Ribau. I say, you are free to return.
La Gloire. Look ye, my lord! I am son to brave old Eustache de St. Pierre; as tough a citizen as any in all Calais: I was carried into your lordship's father's family (your lordship being then but just born) at six days old; a mere whelp, as a body may say. According to puppy reckoning, my lord, I was with you three days before I could see. I have followed you through life, frisking and trotting after your lordship ever since: and, if you think me, now, mongrel enough to turn tail, and leave my master in a scrape, why, 'twere kinder e'en to hang me up at the next tree, than cut me through the heart with your suspicions.
Ribau. No, La Gloire,—I——
La Gloire. No, my lord! 'tis fear for you makes me bold to speak. To see you running your head through stone walls for a woman—and a woman who, though she be an angel, has (saving your presence) played you but a scurvy sort of a jade's trick; and——
Ribau. 'Sdeath, villain! how dare your slanderous tongue to—but 'tis plain—'tis for thy own wretched sake thou art thus anxious—drivelling coward!

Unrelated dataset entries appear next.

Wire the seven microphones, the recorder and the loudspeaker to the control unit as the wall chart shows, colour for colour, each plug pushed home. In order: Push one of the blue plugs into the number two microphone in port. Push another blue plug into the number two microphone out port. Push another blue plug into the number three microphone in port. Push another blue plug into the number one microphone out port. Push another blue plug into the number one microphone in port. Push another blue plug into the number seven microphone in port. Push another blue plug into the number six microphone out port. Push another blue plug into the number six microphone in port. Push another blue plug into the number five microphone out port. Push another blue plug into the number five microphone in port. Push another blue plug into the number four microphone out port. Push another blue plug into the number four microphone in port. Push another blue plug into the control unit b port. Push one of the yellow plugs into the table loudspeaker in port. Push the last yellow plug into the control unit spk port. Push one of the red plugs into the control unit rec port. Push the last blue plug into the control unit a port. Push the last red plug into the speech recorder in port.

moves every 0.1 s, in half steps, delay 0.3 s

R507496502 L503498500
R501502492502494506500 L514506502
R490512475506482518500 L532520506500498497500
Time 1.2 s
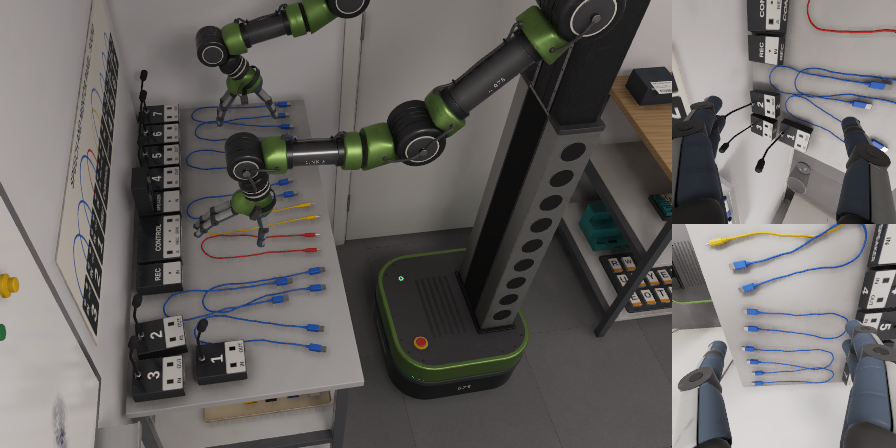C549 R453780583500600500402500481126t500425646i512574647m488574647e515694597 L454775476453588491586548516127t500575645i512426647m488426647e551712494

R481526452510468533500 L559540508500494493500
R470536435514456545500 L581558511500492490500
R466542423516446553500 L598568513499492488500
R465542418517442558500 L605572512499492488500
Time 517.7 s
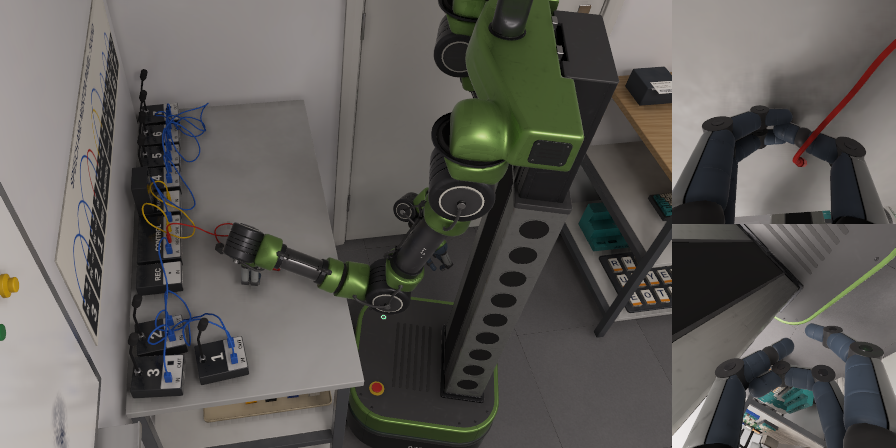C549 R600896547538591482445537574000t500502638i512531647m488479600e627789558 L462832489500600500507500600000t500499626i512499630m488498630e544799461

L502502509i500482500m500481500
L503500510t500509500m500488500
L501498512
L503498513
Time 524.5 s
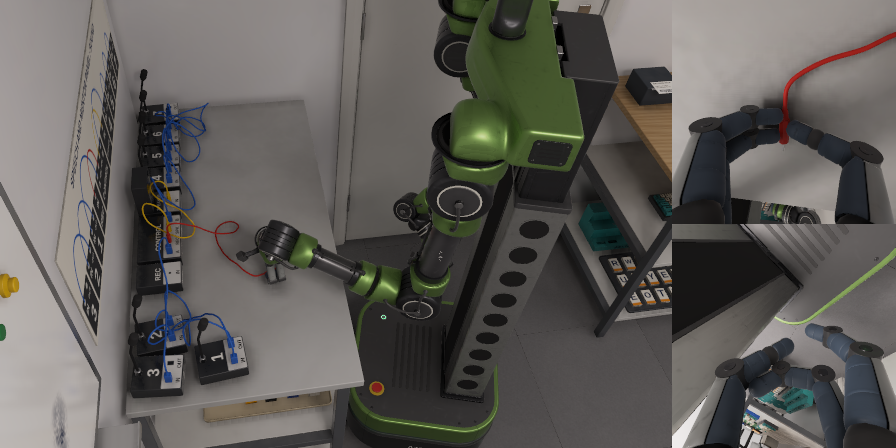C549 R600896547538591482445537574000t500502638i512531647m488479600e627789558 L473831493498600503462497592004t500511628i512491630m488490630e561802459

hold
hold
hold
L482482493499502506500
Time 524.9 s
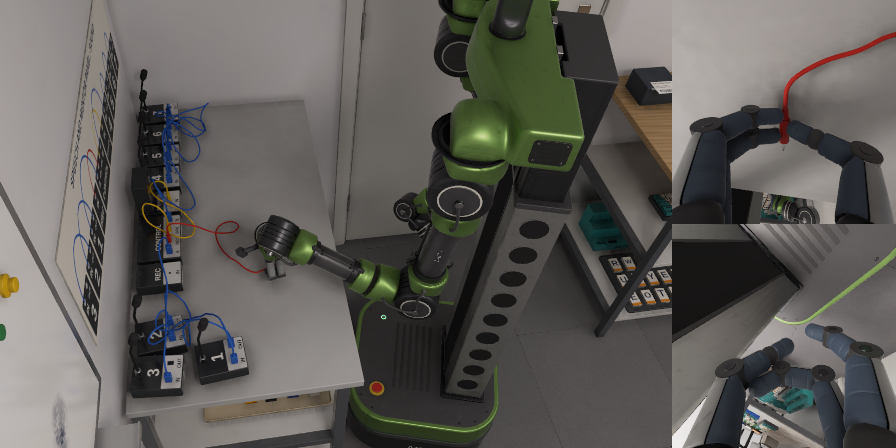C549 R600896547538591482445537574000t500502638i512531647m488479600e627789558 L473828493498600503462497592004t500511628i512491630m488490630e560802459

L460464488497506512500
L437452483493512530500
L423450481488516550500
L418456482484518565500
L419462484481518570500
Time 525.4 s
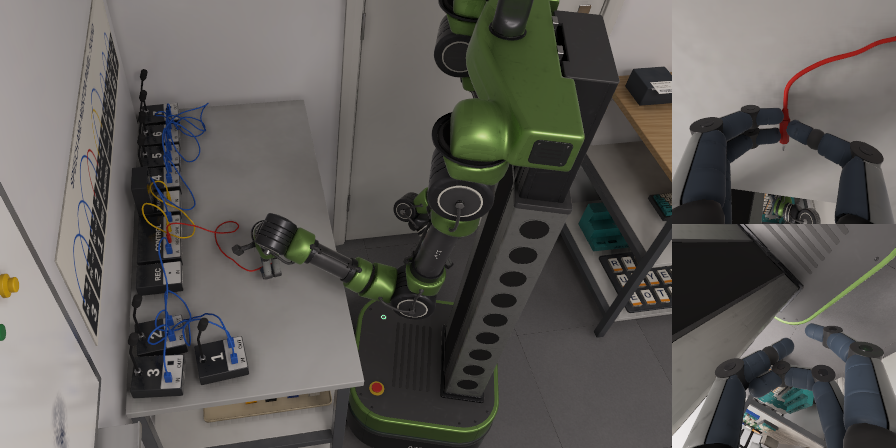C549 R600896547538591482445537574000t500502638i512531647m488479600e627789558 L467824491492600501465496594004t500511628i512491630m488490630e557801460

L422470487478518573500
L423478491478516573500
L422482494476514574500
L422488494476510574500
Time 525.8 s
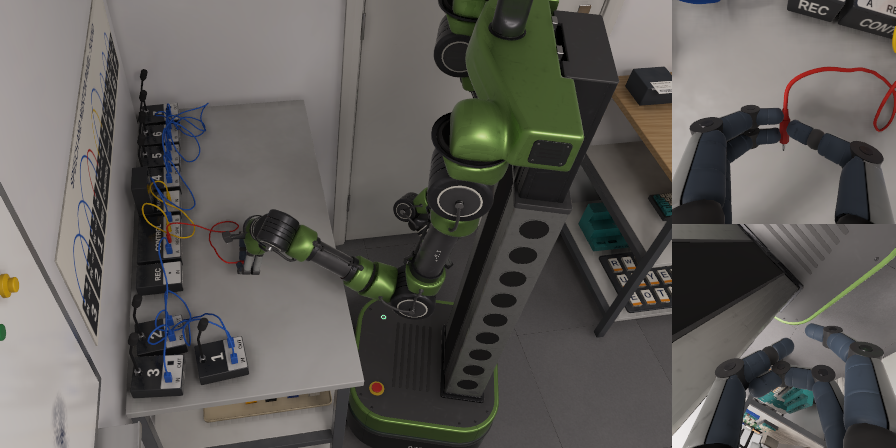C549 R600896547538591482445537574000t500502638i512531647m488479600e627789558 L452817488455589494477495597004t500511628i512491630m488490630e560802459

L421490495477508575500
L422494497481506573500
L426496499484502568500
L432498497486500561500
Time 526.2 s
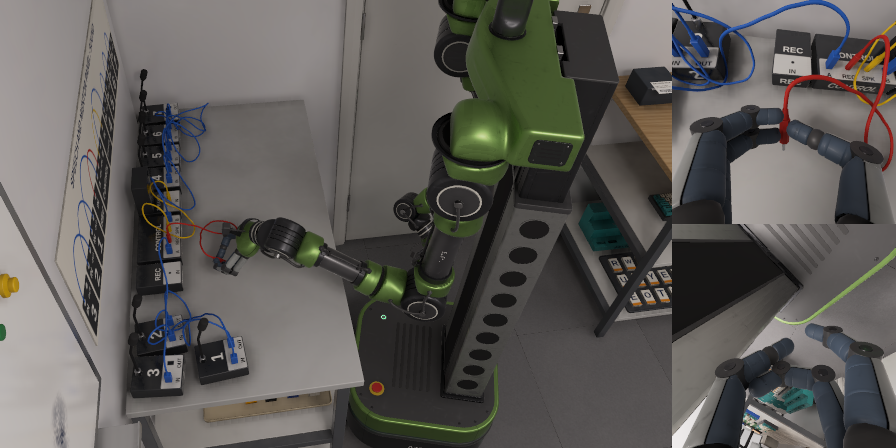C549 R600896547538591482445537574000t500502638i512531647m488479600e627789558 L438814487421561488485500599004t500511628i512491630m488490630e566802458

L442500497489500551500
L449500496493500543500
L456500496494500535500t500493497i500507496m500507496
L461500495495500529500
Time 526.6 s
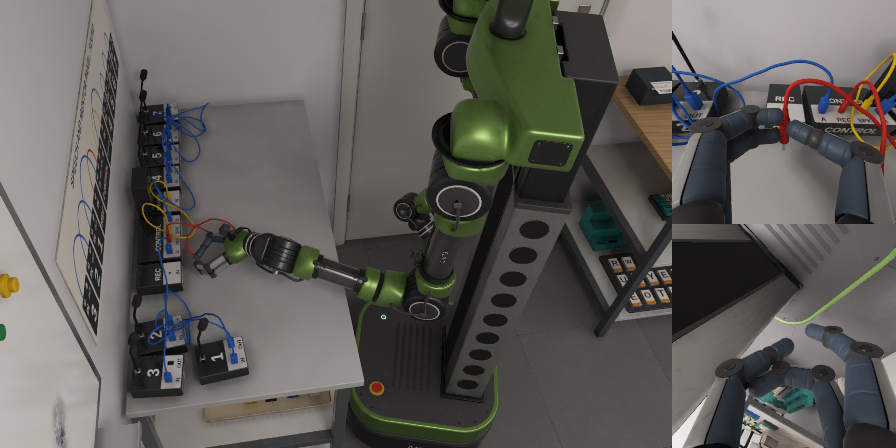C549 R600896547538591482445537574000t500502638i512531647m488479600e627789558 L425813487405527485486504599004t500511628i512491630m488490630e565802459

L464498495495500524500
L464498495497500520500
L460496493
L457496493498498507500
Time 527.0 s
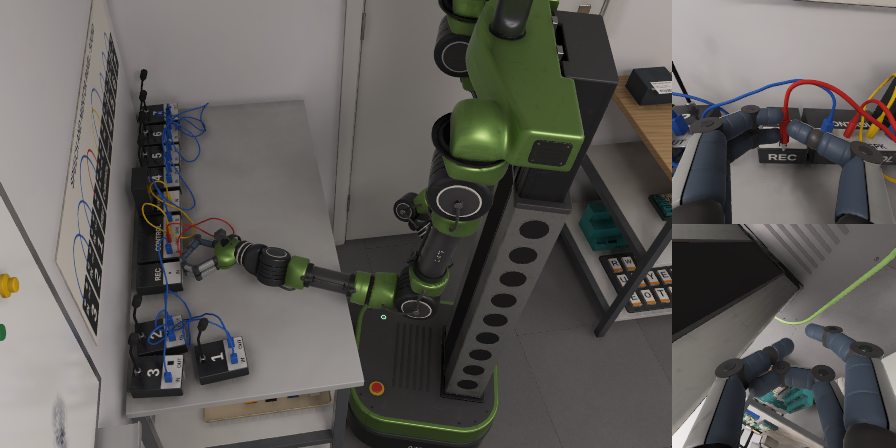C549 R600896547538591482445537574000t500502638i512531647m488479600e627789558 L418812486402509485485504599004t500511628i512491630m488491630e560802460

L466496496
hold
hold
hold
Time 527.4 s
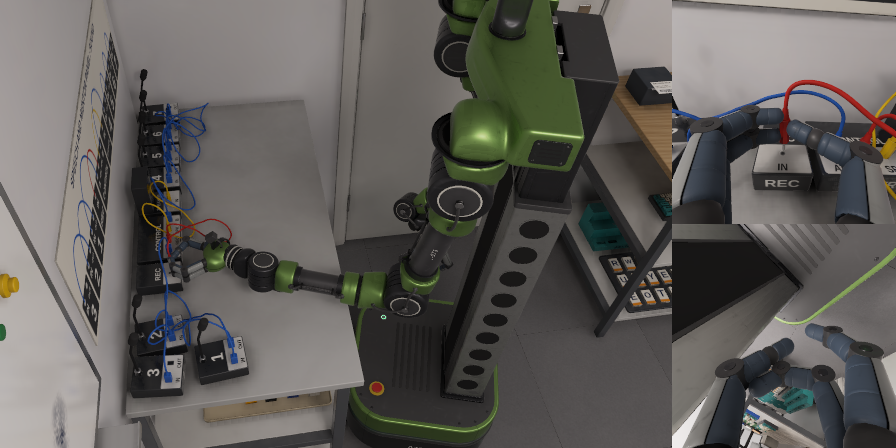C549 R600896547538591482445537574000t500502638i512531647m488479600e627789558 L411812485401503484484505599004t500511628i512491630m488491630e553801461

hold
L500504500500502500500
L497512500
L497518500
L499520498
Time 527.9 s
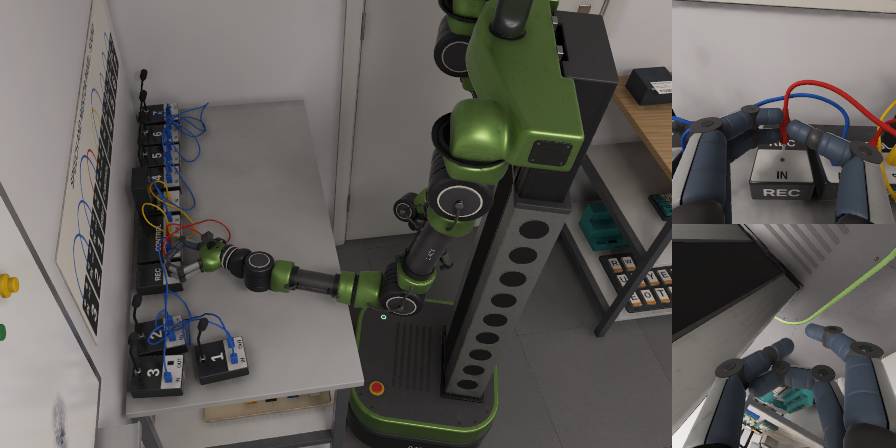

La Gloire. Coward!—Cow——Diable!—a French soldier, who has the honour to carry arms under his christian majesty, Philip the Sixth, King of France, called coward! Sacre bleu! Have I already served in three campaigns, and been thumped, and bobbed about, by the English, to be called coward at last! Oh, that any but my commander had said it!
Ribau. Well, well, La Gloire, I may have been hasty: I——
La Gloire. Oh, my lord!—it—'tis no matter. But, haply, you'd like to be convinced of the courage of your company; and if such a thing as raising the enemy's camp can clear a man's character, I can do it as soon as——
[Raising his Voice.
Ribau. 'Sdeath, blockhead! we shall be discovered.